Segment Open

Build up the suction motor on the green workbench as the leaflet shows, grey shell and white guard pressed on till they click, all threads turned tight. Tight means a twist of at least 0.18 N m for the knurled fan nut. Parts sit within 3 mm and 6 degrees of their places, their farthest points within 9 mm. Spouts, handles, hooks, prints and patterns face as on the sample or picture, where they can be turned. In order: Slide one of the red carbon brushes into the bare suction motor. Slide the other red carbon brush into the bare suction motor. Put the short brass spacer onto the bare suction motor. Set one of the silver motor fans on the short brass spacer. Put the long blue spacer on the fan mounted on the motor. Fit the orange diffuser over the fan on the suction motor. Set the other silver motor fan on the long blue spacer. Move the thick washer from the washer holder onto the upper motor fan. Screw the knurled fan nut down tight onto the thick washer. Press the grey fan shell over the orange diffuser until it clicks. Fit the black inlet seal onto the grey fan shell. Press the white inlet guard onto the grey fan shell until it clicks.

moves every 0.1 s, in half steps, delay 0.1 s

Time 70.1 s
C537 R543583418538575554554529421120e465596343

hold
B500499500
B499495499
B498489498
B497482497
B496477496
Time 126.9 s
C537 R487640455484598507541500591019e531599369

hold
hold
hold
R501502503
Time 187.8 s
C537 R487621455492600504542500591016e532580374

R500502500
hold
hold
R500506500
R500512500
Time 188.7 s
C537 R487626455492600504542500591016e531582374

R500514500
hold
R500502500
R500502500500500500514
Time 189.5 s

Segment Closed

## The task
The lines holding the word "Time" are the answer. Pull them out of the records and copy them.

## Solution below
Time 70.1 s
Time 126.9 s
Time 187.8 s
Time 188.7 s
Time 189.5 s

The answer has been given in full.